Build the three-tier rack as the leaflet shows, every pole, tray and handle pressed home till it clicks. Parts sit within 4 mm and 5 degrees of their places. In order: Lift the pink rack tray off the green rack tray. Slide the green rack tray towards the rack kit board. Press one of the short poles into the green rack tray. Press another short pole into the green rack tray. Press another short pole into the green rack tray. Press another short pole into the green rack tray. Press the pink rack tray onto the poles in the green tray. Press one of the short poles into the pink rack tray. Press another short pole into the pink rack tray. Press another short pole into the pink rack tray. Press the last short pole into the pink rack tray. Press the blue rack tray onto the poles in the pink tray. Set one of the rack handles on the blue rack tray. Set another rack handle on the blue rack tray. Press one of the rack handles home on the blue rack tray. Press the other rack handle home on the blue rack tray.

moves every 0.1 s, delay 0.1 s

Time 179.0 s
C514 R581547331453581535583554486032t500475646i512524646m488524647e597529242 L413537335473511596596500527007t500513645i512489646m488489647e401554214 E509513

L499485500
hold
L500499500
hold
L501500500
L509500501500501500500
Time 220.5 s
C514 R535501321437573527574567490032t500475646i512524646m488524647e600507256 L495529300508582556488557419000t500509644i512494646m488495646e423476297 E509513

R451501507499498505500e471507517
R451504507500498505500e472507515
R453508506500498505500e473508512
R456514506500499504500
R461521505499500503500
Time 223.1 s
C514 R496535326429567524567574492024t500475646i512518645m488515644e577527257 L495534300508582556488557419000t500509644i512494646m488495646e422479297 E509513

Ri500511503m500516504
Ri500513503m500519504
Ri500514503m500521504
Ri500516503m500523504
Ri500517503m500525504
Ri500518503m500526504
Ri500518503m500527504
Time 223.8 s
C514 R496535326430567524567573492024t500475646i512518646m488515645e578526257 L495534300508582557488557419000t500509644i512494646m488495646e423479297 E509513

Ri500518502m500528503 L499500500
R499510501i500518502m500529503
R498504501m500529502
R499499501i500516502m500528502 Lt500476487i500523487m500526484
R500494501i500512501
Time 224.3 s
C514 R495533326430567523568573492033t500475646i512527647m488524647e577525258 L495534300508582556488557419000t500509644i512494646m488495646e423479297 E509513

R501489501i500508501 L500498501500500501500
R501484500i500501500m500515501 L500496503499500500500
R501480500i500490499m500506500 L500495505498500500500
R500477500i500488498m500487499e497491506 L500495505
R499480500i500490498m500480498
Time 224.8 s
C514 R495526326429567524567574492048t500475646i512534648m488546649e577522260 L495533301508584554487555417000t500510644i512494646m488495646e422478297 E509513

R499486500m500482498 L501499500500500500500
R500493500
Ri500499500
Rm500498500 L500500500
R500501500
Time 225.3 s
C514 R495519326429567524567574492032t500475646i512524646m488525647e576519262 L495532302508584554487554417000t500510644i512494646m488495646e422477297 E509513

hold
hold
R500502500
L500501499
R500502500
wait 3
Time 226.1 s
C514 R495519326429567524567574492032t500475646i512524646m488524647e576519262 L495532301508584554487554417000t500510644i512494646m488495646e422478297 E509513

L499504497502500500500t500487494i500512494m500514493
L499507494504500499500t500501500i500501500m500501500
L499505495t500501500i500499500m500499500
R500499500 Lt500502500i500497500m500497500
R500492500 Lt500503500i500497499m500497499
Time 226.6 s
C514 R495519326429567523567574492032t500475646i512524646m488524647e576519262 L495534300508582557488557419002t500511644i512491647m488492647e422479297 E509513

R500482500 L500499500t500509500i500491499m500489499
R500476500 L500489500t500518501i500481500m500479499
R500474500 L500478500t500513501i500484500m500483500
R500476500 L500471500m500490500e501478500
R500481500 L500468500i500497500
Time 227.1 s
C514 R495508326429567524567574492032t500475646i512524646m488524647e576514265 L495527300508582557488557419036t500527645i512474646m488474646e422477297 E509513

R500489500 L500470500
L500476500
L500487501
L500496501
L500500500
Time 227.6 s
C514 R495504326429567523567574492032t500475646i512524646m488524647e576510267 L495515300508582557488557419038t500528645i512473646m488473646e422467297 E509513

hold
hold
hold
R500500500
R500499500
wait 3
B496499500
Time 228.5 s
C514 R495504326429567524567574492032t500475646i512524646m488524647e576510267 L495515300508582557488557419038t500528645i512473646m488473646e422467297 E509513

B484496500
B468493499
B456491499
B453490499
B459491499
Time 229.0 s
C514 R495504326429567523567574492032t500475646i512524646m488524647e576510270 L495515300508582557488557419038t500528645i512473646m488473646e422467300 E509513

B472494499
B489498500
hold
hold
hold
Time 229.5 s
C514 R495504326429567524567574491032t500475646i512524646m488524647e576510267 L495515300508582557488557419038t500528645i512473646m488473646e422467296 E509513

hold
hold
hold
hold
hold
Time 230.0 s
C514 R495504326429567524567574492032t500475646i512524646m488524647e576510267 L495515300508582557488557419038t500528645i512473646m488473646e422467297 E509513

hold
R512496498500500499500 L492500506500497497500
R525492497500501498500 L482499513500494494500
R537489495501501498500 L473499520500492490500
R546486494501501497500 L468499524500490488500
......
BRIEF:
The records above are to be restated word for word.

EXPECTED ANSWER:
Build the three-tier rack as the leaflet shows, every pole, tray and handle pressed home till it clicks. Parts sit within 4 mm and 5 degrees of their places. In order: Lift the pink rack tray off the green rack tray. Slide the green rack tray towards the rack kit board. Press one of the short poles into the green rack tray. Press another short pole into the green rack tray. Press another short pole into the green rack tray. Press another short pole into the green rack tray. Press the pink rack tray onto the poles in the green tray. Press one of the short poles into the pink rack tray. Press another short pole into the pink rack tray. Press another short pole into the pink rack tray. Press the last short pole into the pink rack tray. Press the blue rack tray onto the poles in the pink tray. Set one of the rack handles on the blue rack tray. Set another rack handle on the blue rack tray. Press one of the rack handles home on the blue rack tray. Press the other rack handle home on the blue rack tray.

moves every 0.1 s, delay 0.1 s

Time 179.0 s
C514 R581547331453581535583554486032t500475646i512524646m488524647e597529242 L413537335473511596596500527007t500513645i512489646m488489647e401554214 E509513

L499485500
hold
L500499500
hold
L501500500
L509500501500501500500
Time 220.5 s
C514 R535501321437573527574567490032t500475646i512524646m488524647e600507256 L495529300508582556488557419000t500509644i512494646m488495646e423476297 E509513

R451501507499498505500e471507517
R451504507500498505500e472507515
R453508506500498505500e473508512
R456514506500499504500
R461521505499500503500
Time 223.1 s
C514 R496535326429567524567574492024t500475646i512518645m488515644e577527257 L495534300508582556488557419000t500509644i512494646m488495646e422479297 E509513

Ri500511503m500516504
Ri500513503m500519504
Ri500514503m500521504
Ri500516503m500523504
Ri500517503m500525504
Ri500518503m500526504
Ri500518503m500527504
Time 223.8 s
C514 R496535326430567524567573492024t500475646i512518646m488515645e578526257 L495534300508582557488557419000t500509644i512494646m488495646e423479297 E509513

Ri500518502m500528503 L499500500
R499510501i500518502m500529503
R498504501m500529502
R499499501i500516502m500528502 Lt500476487i500523487m500526484
R500494501i500512501
Time 224.3 s
C514 R495533326430567523568573492033t500475646i512527647m488524647e577525258 L495534300508582556488557419000t500509644i512494646m488495646e423479297 E509513

R501489501i500508501 L500498501500500501500
R501484500i500501500m500515501 L500496503499500500500
R501480500i500490499m500506500 L500495505498500500500
R500477500i500488498m500487499e497491506 L500495505
R499480500i500490498m500480498
Time 224.8 s
C514 R495526326429567524567574492048t500475646i512534648m488546649e577522260 L495533301508584554487555417000t500510644i512494646m488495646e422478297 E509513

R499486500m500482498 L501499500500500500500
R500493500
Ri500499500
Rm500498500 L500500500
R500501500
Time 225.3 s
C514 R495519326429567524567574492032t500475646i512524646m488525647e576519262 L495532302508584554487554417000t500510644i512494646m488495646e422477297 E509513

hold
hold
R500502500
L500501499
R500502500
wait 3
Time 226.1 s
C514 R495519326429567524567574492032t500475646i512524646m488524647e576519262 L495532301508584554487554417000t500510644i512494646m488495646e422478297 E509513

L499504497502500500500t500487494i500512494m500514493
L499507494504500499500t500501500i500501500m500501500
L499505495t500501500i500499500m500499500
R500499500 Lt500502500i500497500m500497500
R500492500 Lt500503500i500497499m500497499
Time 226.6 s
C514 R495519326429567523567574492032t500475646i512524646m488524647e576519262 L495534300508582557488557419002t500511644i512491647m488492647e422479297 E509513

R500482500 L500499500t500509500i500491499m500489499
R500476500 L500489500t500518501i500481500m500479499
R500474500 L500478500t500513501i500484500m500483500
R500476500 L500471500m500490500e501478500
R500481500 L500468500i500497500
Time 227.1 s
C514 R495508326429567524567574492032t500475646i512524646m488524647e576514265 L495527300508582557488557419036t500527645i512474646m488474646e422477297 E509513

R500489500 L500470500
L500476500
L500487501
L500496501
L500500500
Time 227.6 s
C514 R495504326429567523567574492032t500475646i512524646m488524647e576510267 L495515300508582557488557419038t500528645i512473646m488473646e422467297 E509513

hold
hold
hold
R500500500
R500499500
wait 3
B496499500
Time 228.5 s
C514 R495504326429567524567574492032t500475646i512524646m488524647e576510267 L495515300508582557488557419038t500528645i512473646m488473646e422467297 E509513

B484496500
B468493499
B456491499
B453490499
B459491499
Time 229.0 s
C514 R495504326429567523567574492032t500475646i512524646m488524647e576510270 L495515300508582557488557419038t500528645i512473646m488473646e422467300 E509513

B472494499
B489498500
hold
hold
hold
Time 229.5 s
C514 R495504326429567524567574491032t500475646i512524646m488524647e576510267 L495515300508582557488557419038t500528645i512473646m488473646e422467296 E509513

hold
hold
hold
hold
hold
Time 230.0 s
C514 R495504326429567524567574492032t500475646i512524646m488524647e576510267 L495515300508582557488557419038t500528645i512473646m488473646e422467297 E509513

hold
R512496498500500499500 L492500506500497497500
R525492497500501498500 L482499513500494494500
R537489495501501498500 L473499520500492490500
R546486494501501497500 L468499524500490488500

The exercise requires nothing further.